Propagating Traces via ConnectRPC
Flyte uses ConnectRPC for communication between many of its services. To ensure trace context is propagated across these network boundaries, Flyte utilizes otelconnect interceptors.
When creating a client, you pass the interceptor to the client constructor. For example, in executor/setup.go, the EventsProxyServiceClient is configured with an OTEL interceptor:
otelInterceptor, err := otelconnect.NewInterceptor(
otelconnect.WithTracerProvider(otelutils.GetTracerProvider(otelServiceName)),
otelconnect.WithMeterProvider(otelutils.GetMeterProvider(otelServiceName)),
otelconnect.WithoutServerPeerAttributes(),
)
eventsClient := workflowconnect.NewEventsProxyServiceClient(
http.DefaultClient,
eventsServiceURL,
connect.WithInterceptors(otelInterceptor),
)
This interceptor automatically extracts trace headers from incoming requests and injects them into outgoing requests, maintaining the distributed trace across service calls.
Manual Instrumentation
For internal logic that isn't covered by RPC interceptors, you can create manual spans using otelutils.NewSpan. This helper function is designed to integrate with Flyte's logging system by automatically injecting log fields from the context as span attributes.

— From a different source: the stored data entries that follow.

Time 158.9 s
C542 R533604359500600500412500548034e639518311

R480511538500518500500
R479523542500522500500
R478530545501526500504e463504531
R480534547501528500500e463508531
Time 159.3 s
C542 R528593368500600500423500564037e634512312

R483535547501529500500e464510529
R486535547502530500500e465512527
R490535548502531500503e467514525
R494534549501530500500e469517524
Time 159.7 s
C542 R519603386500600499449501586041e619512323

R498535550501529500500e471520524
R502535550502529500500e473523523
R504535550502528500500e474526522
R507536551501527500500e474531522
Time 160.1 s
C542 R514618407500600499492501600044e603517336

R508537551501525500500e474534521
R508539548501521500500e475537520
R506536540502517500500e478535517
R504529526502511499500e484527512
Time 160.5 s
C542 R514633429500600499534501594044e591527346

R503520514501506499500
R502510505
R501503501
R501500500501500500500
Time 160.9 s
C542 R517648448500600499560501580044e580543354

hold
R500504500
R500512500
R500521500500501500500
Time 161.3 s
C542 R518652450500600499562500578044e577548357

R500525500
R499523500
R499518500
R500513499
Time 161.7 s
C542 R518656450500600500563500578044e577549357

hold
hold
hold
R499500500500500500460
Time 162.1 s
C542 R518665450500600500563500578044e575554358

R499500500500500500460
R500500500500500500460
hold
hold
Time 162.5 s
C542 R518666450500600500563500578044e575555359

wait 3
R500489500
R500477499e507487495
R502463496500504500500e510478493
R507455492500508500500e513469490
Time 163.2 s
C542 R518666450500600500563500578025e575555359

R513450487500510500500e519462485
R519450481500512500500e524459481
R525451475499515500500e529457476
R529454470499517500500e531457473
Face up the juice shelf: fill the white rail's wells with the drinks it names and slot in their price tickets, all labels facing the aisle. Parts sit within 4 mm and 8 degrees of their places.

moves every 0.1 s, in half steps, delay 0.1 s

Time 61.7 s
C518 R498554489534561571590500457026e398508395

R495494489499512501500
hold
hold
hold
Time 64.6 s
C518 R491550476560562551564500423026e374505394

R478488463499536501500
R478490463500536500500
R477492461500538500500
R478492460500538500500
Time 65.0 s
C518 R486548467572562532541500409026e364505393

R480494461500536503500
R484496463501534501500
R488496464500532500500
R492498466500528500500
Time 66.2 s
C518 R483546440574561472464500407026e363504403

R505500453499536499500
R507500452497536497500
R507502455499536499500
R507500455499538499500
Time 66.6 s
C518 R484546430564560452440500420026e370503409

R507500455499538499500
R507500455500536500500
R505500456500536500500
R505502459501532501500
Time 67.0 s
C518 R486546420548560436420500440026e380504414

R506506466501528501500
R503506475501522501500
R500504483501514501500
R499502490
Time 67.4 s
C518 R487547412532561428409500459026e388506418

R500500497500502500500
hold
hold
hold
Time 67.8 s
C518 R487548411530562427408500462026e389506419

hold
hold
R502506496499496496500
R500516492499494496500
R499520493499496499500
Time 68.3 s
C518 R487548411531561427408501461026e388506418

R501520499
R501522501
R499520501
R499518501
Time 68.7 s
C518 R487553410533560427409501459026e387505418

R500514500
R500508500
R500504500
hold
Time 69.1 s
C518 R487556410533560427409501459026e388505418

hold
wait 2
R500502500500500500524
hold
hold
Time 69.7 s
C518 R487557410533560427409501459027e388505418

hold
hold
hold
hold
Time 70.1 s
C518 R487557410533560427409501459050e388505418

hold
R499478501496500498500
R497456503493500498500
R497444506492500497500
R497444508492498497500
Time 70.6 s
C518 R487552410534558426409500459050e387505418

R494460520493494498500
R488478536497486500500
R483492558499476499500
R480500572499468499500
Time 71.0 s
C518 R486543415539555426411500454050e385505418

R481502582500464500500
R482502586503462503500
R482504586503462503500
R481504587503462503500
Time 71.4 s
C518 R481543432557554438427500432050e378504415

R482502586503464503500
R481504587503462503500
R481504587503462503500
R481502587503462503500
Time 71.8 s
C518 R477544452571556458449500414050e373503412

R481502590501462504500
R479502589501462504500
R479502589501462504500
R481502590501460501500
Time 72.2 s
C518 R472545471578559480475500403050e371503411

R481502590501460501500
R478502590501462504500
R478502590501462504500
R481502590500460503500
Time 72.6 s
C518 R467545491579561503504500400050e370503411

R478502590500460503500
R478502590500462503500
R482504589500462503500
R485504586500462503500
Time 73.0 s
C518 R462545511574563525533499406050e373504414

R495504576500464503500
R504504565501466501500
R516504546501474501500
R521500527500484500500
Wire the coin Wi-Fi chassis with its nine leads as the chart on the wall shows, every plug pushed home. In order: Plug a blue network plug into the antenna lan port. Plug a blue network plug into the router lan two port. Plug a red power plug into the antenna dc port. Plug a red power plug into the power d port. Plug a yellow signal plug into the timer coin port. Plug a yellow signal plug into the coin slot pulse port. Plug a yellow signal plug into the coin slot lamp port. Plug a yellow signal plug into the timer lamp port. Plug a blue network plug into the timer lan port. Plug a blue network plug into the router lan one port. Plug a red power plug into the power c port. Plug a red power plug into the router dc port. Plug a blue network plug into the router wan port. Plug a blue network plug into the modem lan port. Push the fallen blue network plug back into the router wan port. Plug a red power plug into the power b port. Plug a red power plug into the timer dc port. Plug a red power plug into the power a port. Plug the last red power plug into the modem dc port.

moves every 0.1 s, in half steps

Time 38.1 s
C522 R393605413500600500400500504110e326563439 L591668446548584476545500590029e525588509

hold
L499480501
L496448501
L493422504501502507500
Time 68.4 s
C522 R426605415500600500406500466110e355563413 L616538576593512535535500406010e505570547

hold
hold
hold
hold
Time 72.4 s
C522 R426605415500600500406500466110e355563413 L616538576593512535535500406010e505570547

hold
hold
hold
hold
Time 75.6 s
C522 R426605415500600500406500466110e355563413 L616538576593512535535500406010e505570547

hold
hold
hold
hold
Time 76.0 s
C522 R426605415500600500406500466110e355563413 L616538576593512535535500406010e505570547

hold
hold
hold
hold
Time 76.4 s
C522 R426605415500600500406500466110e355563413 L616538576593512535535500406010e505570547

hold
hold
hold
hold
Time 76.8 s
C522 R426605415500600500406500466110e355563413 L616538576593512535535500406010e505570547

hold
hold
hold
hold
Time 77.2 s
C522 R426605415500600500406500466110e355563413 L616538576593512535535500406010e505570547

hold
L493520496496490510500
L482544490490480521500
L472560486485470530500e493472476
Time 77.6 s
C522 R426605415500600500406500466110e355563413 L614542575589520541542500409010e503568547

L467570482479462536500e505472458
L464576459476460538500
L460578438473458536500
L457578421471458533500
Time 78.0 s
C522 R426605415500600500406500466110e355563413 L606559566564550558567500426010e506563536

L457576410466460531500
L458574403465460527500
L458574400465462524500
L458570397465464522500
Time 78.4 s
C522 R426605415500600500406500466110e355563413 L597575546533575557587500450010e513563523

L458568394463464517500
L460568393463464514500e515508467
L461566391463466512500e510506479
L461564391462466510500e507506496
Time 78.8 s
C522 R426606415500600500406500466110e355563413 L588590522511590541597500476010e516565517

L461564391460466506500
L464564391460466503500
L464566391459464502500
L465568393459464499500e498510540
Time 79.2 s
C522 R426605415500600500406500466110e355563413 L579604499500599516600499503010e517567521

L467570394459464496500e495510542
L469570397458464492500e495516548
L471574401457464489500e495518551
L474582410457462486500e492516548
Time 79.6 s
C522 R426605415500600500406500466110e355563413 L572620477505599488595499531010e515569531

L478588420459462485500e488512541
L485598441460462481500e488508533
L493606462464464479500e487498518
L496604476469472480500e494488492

In flytestdlib/storage/cached_rawstore.go, manual spans are used to track storage operations:
func (s *cachedRawStore) Head(ctx context.Context, reference storage.DataReference) (storage.Metadata, error) {
ctx, span := otelutils.NewSpan(ctx, otelutils.BlobstoreClientTracer, "flytestdlib.storage.cachedRawStore/Head")
defer span.End()
return s.RawStore.Head(ctx, reference)
}
The NewSpan function (in flytestdlib/otelutils/factory.go) iterates through log fields retrieved via contextutils.GetLogFields(ctx) and adds them to the span. This ensures that if your context already contains metadata like project, domain, or workflow_id, those values are automatically searchable in your tracing backend.
Kubernetes API Visibility
Flyte interacts heavily with the Kubernetes API. To gain visibility into these interactions, Flyte provides wrappers for the controller-runtime client and cache.
The otelutils.WrapK8sClient and otelutils.WrapK8sCache functions (defined in flytestdlib/otelutils/k8s.go) wrap standard Kubernetes clients to create spans for every Get, List, Create, Update, and Delete operation.
// Example of wrapping a K8s client
kubeClient = otelutils.WrapK8sClient(kubeClient)
These spans are tagged with the k8s-client tracer name and include the specific operation path (e.g., controller-runtime.pkg.client.Client/Get), allowing you to see exactly how much time is spent waiting on the Kubernetes API server.
Sampling Strategies
To manage the volume of trace data, Flyte supports two sampling strategies configured via otel.sampler.parentSampler:
always: Every request is sampled. This is useful for development or low-traffic environments.traceid: Uses probabilistic sampling based on a ratio. The ratio is controlled byotel.sampler.traceIdRatio.
Both strategies are wrapped in a ParentBased sampler. This means that if an upstream service (like a proxy or another Flyte service) has already decided to sample a request, Flyte will respect that decision regardless of its local ratio.